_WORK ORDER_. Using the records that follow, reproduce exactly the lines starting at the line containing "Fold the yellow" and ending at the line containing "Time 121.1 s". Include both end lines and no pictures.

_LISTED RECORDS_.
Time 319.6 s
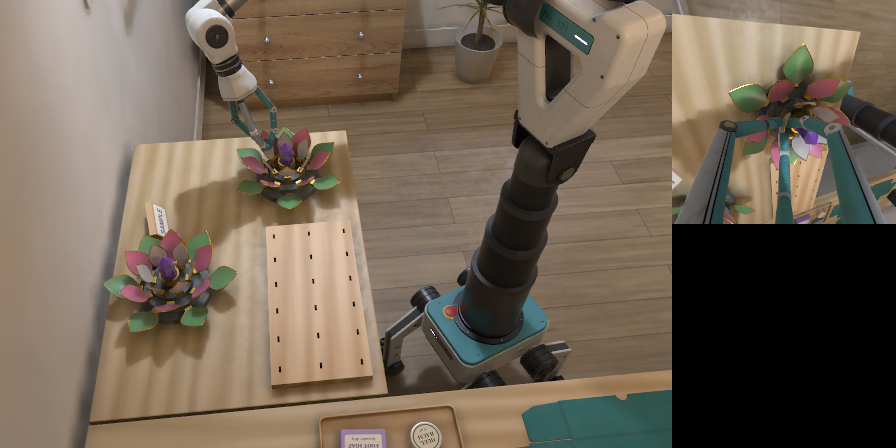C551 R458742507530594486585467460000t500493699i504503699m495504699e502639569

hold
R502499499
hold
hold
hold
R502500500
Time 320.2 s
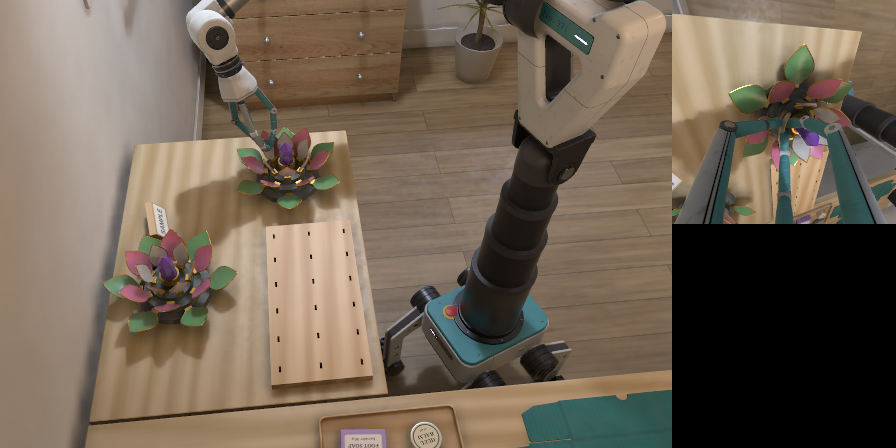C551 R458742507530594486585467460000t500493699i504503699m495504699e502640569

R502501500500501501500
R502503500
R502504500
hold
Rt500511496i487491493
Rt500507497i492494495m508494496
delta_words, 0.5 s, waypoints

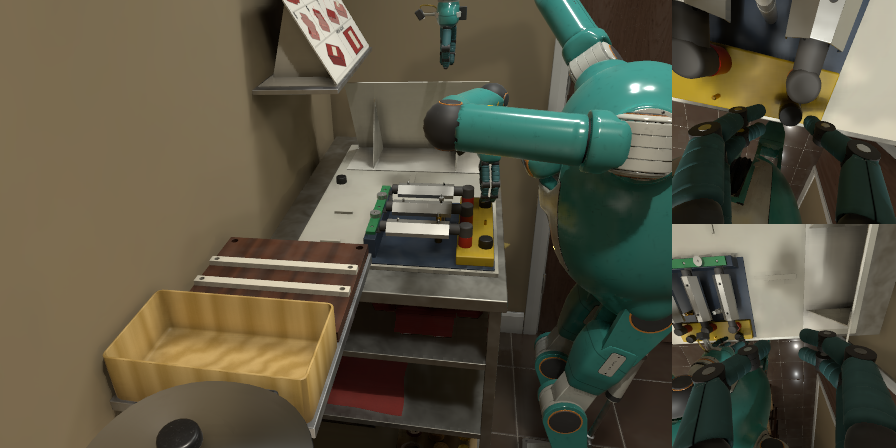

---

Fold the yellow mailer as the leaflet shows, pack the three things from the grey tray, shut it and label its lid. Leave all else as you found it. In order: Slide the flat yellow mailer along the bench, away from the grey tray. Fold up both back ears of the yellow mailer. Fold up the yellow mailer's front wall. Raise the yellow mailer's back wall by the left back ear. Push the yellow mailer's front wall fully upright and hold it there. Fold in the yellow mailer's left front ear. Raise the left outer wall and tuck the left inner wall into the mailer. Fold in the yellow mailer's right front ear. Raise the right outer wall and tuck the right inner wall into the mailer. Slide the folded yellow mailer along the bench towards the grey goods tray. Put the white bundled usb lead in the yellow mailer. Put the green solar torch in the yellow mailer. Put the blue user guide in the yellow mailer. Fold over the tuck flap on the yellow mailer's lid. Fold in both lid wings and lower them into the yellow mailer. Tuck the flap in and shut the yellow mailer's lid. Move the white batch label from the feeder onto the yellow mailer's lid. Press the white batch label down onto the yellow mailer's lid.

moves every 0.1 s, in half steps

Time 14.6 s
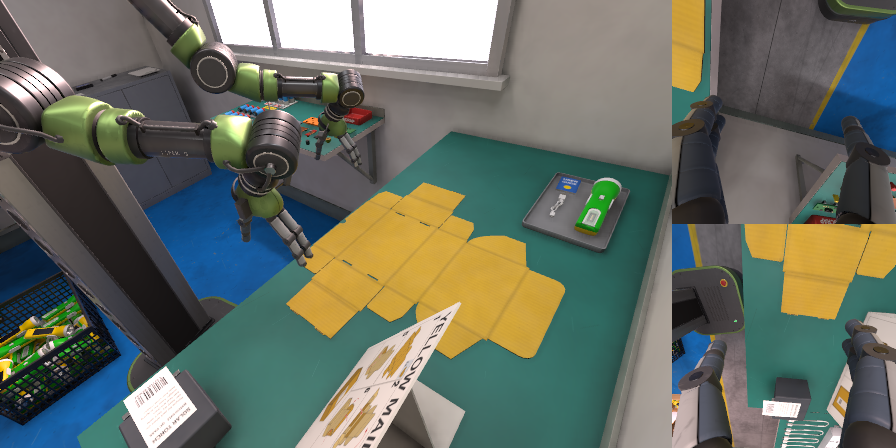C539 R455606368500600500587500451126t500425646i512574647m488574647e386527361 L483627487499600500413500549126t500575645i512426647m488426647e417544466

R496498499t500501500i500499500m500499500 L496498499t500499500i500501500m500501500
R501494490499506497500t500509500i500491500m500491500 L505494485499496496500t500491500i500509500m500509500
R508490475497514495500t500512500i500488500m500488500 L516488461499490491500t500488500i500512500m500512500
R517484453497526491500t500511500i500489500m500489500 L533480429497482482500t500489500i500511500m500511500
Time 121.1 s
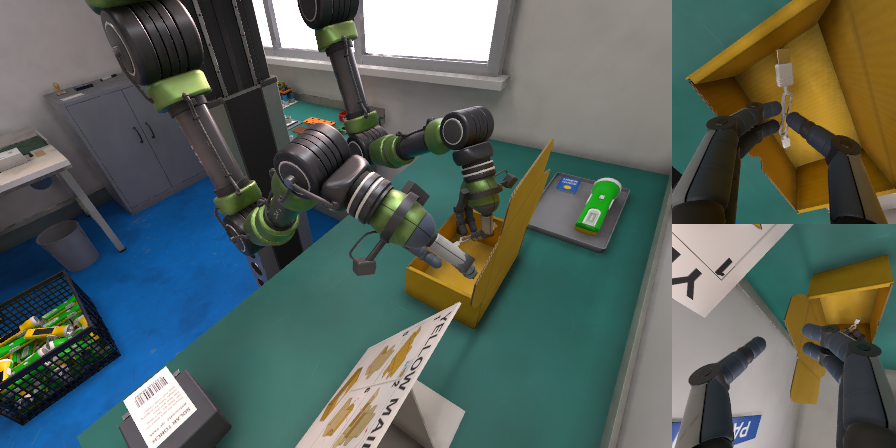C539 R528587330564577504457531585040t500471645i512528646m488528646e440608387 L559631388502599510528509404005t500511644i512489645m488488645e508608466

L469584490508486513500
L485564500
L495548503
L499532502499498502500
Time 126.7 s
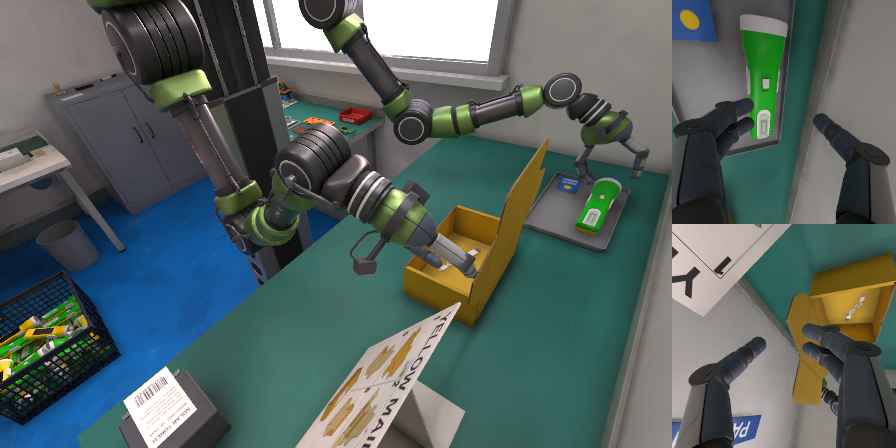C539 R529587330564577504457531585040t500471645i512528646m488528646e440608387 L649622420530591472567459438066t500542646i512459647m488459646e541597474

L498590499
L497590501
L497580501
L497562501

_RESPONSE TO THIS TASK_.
Fold the yellow mailer as the leaflet shows, pack the three things from the grey tray, shut it and label its lid. Leave all else as you found it. In order: Slide the flat yellow mailer along the bench, away from the grey tray. Fold up both back ears of the yellow mailer. Fold up the yellow mailer's front wall. Raise the yellow mailer's back wall by the left back ear. Push the yellow mailer's front wall fully upright and hold it there. Fold in the yellow mailer's left front ear. Raise the left outer wall and tuck the left inner wall into the mailer. Fold in the yellow mailer's right front ear. Raise the right outer wall and tuck the right inner wall into the mailer. Slide the folded yellow mailer along the bench towards the grey goods tray. Put the white bundled usb lead in the yellow mailer. Put the green solar torch in the yellow mailer. Put the blue user guide in the yellow mailer. Fold over the tuck flap on the yellow mailer's lid. Fold in both lid wings and lower them into the yellow mailer. Tuck the flap in and shut the yellow mailer's lid. Move the white batch label from the feeder onto the yellow mailer's lid. Press the white batch label down onto the yellow mailer's lid.

moves every 0.1 s, in half steps

Time 14.6 s
C539 R455606368500600500587500451126t500425646i512574647m488574647e386527361 L483627487499600500413500549126t500575645i512426647m488426647e417544466

R496498499t500501500i500499500m500499500 L496498499t500499500i500501500m500501500
R501494490499506497500t500509500i500491500m500491500 L505494485499496496500t500491500i500509500m500509500
R508490475497514495500t500512500i500488500m500488500 L516488461499490491500t500488500i500512500m500512500
R517484453497526491500t500511500i500489500m500489500 L533480429497482482500t500489500i500511500m500511500
Time 121.1 s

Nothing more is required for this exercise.